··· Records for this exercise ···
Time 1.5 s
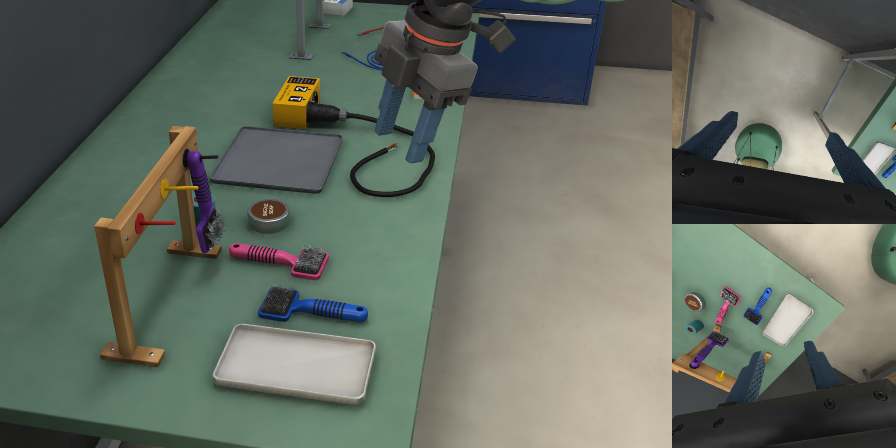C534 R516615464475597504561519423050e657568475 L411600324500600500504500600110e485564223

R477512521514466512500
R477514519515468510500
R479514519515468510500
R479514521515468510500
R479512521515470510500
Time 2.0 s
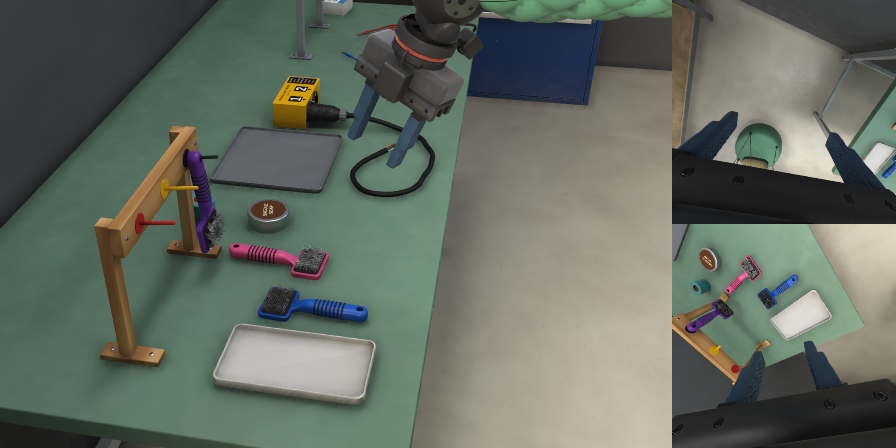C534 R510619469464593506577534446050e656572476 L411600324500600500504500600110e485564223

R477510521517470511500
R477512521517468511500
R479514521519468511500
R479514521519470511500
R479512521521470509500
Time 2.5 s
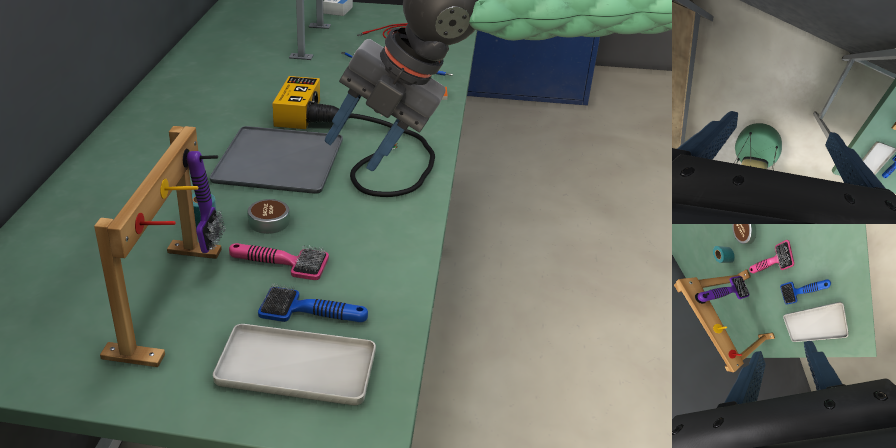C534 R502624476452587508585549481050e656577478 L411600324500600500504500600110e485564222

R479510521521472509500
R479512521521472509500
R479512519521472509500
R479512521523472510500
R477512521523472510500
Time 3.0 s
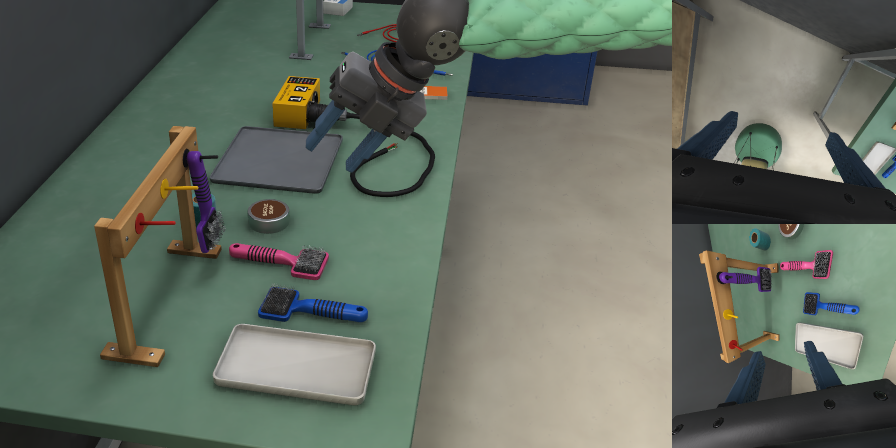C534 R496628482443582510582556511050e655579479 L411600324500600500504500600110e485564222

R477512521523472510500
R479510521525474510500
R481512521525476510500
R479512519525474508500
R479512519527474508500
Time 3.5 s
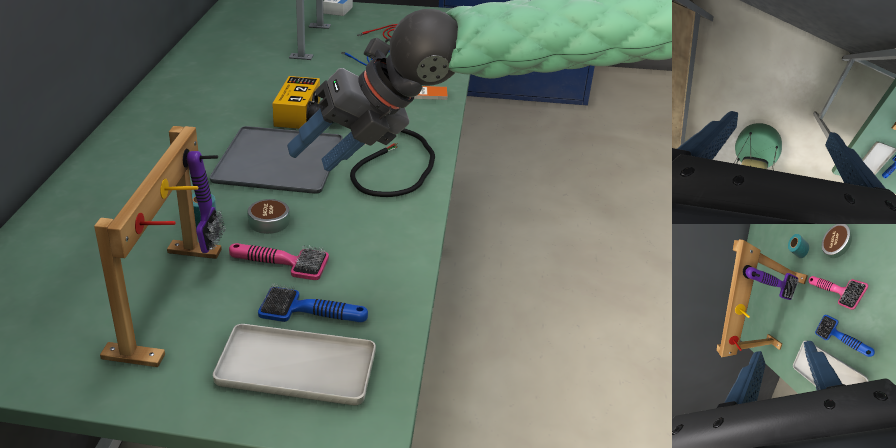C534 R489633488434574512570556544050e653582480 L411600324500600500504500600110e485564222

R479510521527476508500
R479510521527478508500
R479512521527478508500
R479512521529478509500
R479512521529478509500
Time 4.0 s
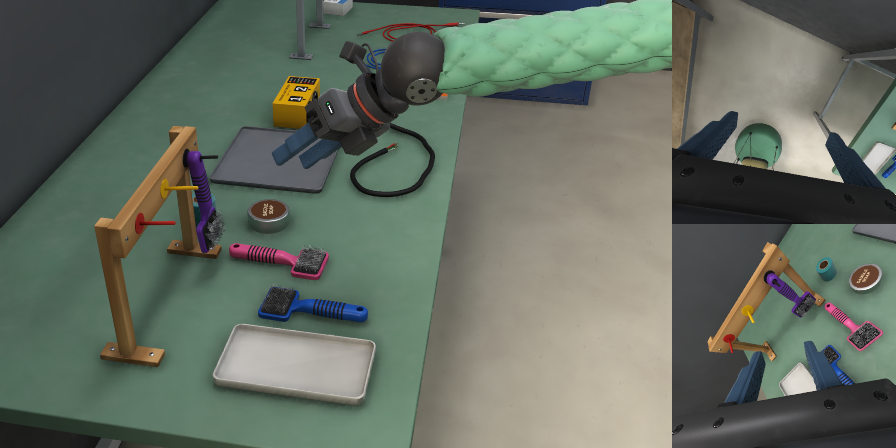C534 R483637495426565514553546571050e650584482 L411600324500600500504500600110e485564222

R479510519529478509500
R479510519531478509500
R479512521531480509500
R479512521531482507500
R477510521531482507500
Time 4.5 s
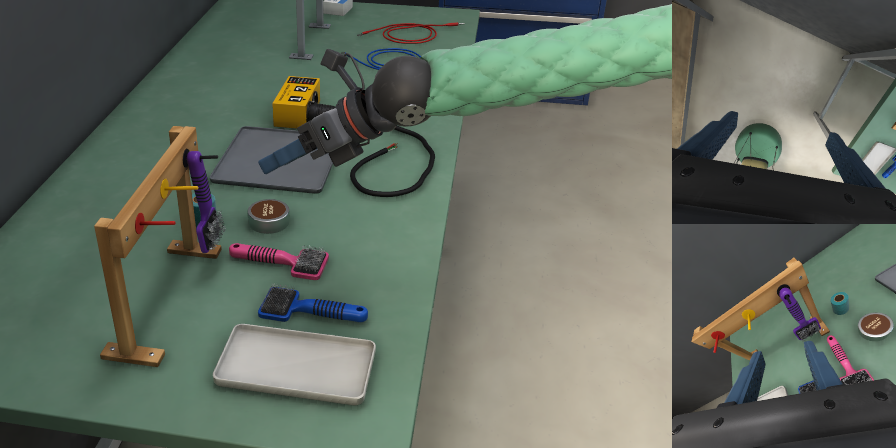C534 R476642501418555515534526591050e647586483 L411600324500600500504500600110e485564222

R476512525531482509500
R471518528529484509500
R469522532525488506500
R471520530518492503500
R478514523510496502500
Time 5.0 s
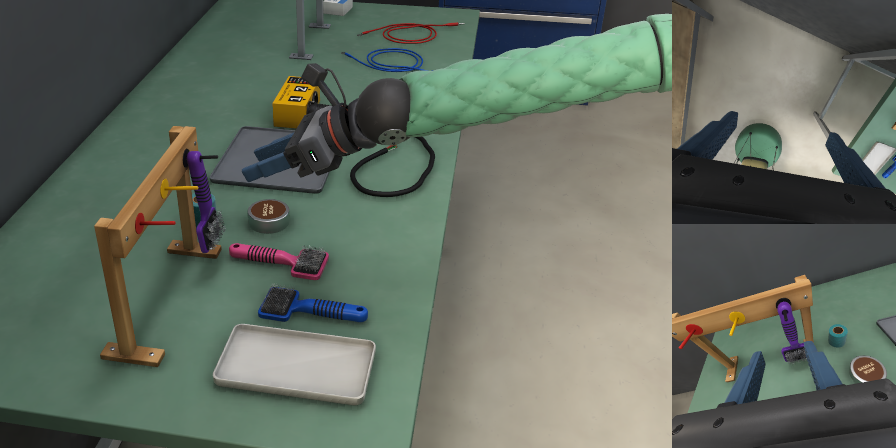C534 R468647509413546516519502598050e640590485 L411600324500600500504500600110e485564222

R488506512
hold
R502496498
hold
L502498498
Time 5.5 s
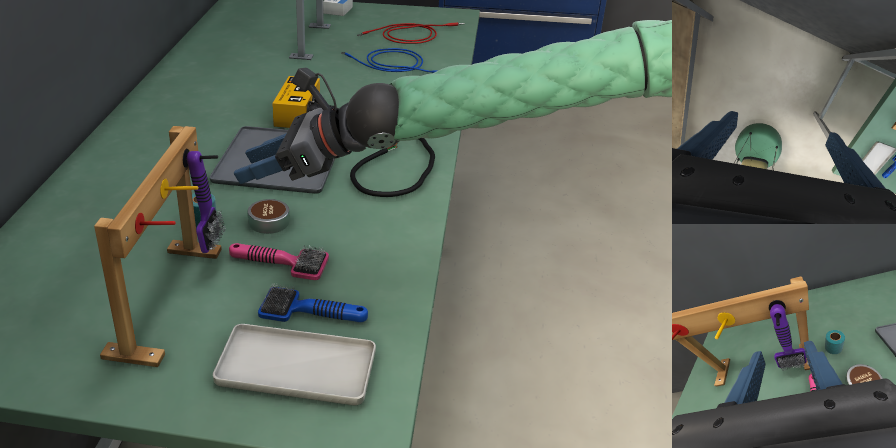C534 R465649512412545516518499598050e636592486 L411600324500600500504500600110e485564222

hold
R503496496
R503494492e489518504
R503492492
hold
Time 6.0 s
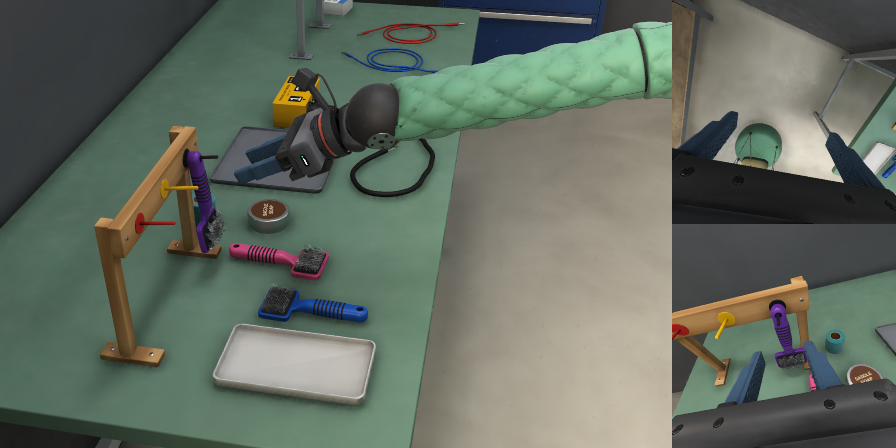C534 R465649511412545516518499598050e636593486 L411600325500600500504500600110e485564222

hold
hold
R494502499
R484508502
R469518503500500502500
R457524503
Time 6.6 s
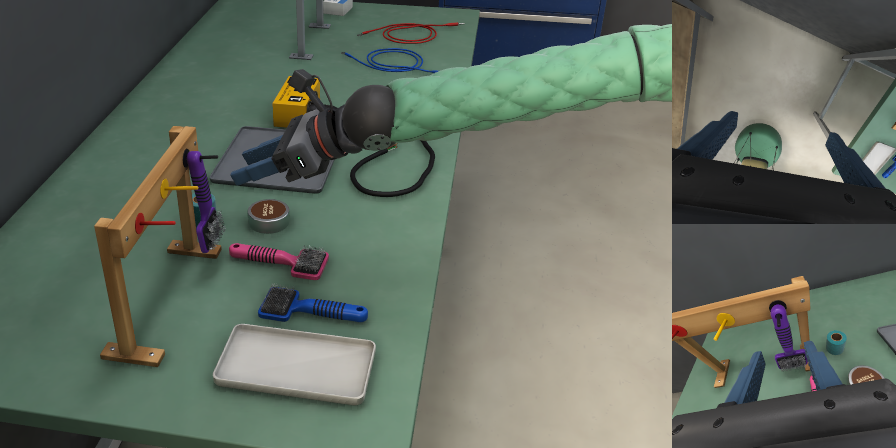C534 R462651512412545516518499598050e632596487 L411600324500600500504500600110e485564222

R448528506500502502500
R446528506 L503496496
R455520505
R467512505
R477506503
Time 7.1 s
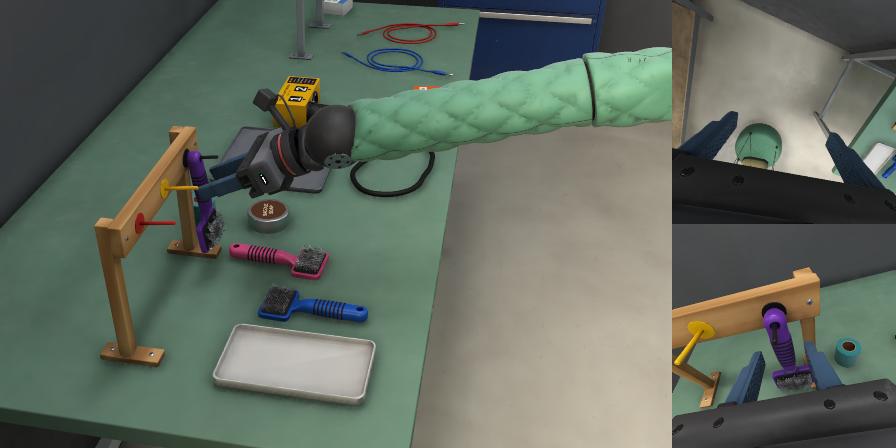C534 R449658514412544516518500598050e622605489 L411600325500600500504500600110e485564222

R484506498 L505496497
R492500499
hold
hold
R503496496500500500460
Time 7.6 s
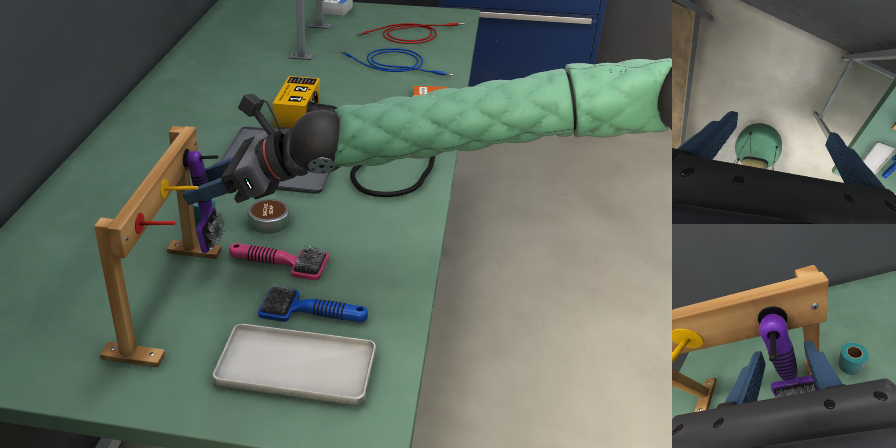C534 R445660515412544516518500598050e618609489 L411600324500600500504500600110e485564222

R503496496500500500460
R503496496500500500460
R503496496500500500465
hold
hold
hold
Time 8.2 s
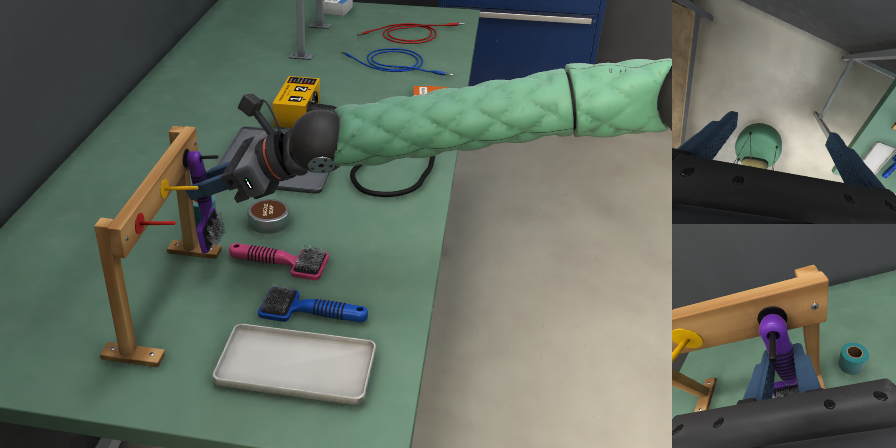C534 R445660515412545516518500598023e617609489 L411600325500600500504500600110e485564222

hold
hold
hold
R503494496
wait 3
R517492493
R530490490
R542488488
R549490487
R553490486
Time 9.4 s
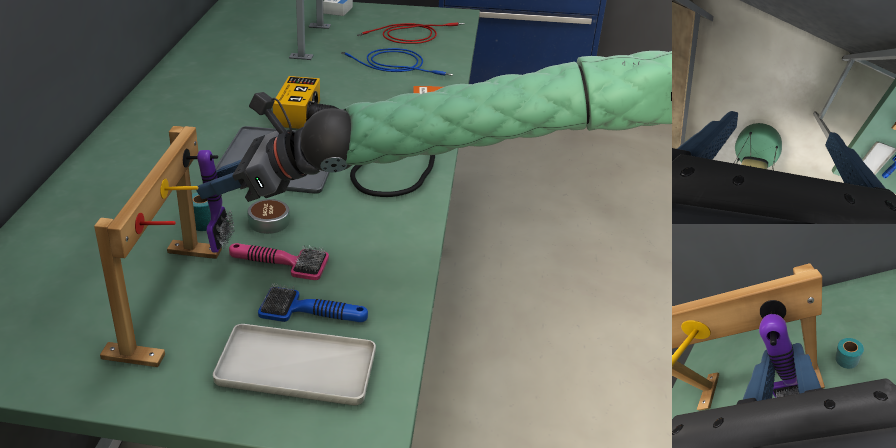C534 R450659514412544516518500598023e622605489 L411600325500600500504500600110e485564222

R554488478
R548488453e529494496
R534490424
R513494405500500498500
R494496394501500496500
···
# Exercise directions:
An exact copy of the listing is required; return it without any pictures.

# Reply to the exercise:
Time 1.5 s
C534 R516615464475597504561519423050e657568475 L411600324500600500504500600110e485564223

R477512521514466512500
R477514519515468510500
R479514519515468510500
R479514521515468510500
R479512521515470510500
Time 2.0 s
C534 R510619469464593506577534446050e656572476 L411600324500600500504500600110e485564223

R477510521517470511500
R477512521517468511500
R479514521519468511500
R479514521519470511500
R479512521521470509500
Time 2.5 s
C534 R502624476452587508585549481050e656577478 L411600324500600500504500600110e485564222

R479510521521472509500
R479512521521472509500
R479512519521472509500
R479512521523472510500
R477512521523472510500
Time 3.0 s
C534 R496628482443582510582556511050e655579479 L411600324500600500504500600110e485564222

R477512521523472510500
R479510521525474510500
R481512521525476510500
R479512519525474508500
R479512519527474508500
Time 3.5 s
C534 R489633488434574512570556544050e653582480 L411600324500600500504500600110e485564222

R479510521527476508500
R479510521527478508500
R479512521527478508500
R479512521529478509500
R479512521529478509500
Time 4.0 s
C534 R483637495426565514553546571050e650584482 L411600324500600500504500600110e485564222

R479510519529478509500
R479510519531478509500
R479512521531480509500
R479512521531482507500
R477510521531482507500
Time 4.5 s
C534 R476642501418555515534526591050e647586483 L411600324500600500504500600110e485564222

R476512525531482509500
R471518528529484509500
R469522532525488506500
R471520530518492503500
R478514523510496502500
Time 5.0 s
C534 R468647509413546516519502598050e640590485 L411600324500600500504500600110e485564222

R488506512
hold
R502496498
hold
L502498498
Time 5.5 s
C534 R465649512412545516518499598050e636592486 L411600324500600500504500600110e485564222

hold
R503496496
R503494492e489518504
R503492492
hold
Time 6.0 s
C534 R465649511412545516518499598050e636593486 L411600325500600500504500600110e485564222

hold
hold
R494502499
R484508502
R469518503500500502500
R457524503
Time 6.6 s
C534 R462651512412545516518499598050e632596487 L411600324500600500504500600110e485564222

R448528506500502502500
R446528506 L503496496
R455520505
R467512505
R477506503
Time 7.1 s
C534 R449658514412544516518500598050e622605489 L411600325500600500504500600110e485564222

R484506498 L505496497
R492500499
hold
hold
R503496496500500500460
Time 7.6 s
C534 R445660515412544516518500598050e618609489 L411600324500600500504500600110e485564222

R503496496500500500460
R503496496500500500460
R503496496500500500465
hold
hold
hold
Time 8.2 s
C534 R445660515412545516518500598023e617609489 L411600325500600500504500600110e485564222

hold
hold
hold
R503494496
wait 3
R517492493
R530490490
R542488488
R549490487
R553490486
Time 9.4 s
C534 R450659514412544516518500598023e622605489 L411600325500600500504500600110e485564222

R554488478
R548488453e529494496
R534490424
R513494405500500498500
R494496394501500496500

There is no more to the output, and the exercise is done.